I love my iPod. Aside from the fact that it's exacerbated my tinnitus one billion-fold and I've now got a permanent whistle in my head, it is the perfect aid to Christmas shopping.
Imagine, if you will, Europe's largest inner-city shopping centre the weekend before Christmas. Now imagine thousands of orange women, swaggering teenage fuckwits, couples walking in slow motion, and fat families going puce with rage as they push prams containing their revolting screaming offspring into your legs.
Yet none of them upset me in the slightest, as into my ears trilled my new hero; Tim Minchin ~
On the downside, I've got a rip in the lining of my anal canal. This made walking around said shopping centre less pleasant than it already wasn't. I have no idea how this tear occurred. Perhaps because things seem to be on the up for me at the moment, God (despite not existing), appears to want to fuck with my bottom, as it were.
I first realised something was amiss when I took a crap at work a couple of days ago and it felt like giving birth. Granted, there's a lot wrong with that sentence, but it was a fresh hell of eye watering pain and blood and lots of trill whispers of 'Why'? as I reached out to clasp wall and bang on the floor with my feet.

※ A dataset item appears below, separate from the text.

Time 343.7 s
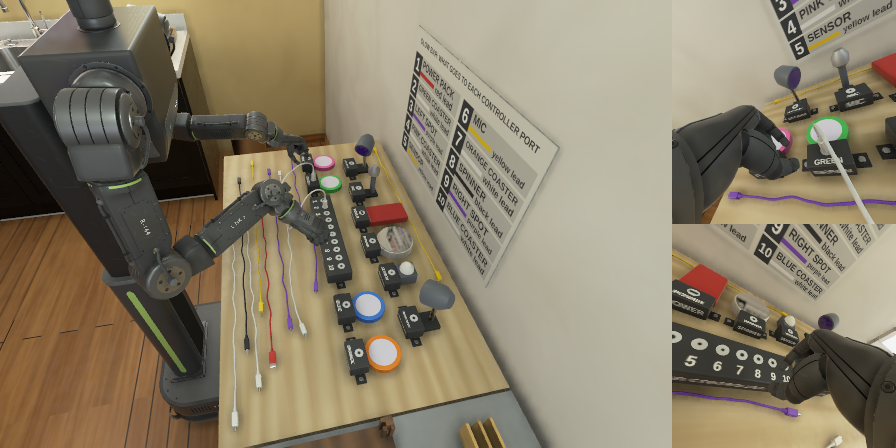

Two days on and there's little improvement. Although I'm pretty sure I haven't got haemmorhoids, I did attempt to buy some Anusol this afternoon if only to relieve the burning sensation that's afflicted my backdoor calamari, but I couldn't face the shame - or, indeed, find any. Besides, I'd have only been forced to buy half a dozen other items I don't currently need, just to bamboozle the cashier into not noticing; shower gel (beep), deodorant (beep), tissues (beep), medicated cream for anal ulcerations (beep).
But on the plus side, three and a half working days left til Christmas and the end of the year, nay, the decade.
Merry flippin' Christmas, everyone, and a Happy New Year!!!!!!!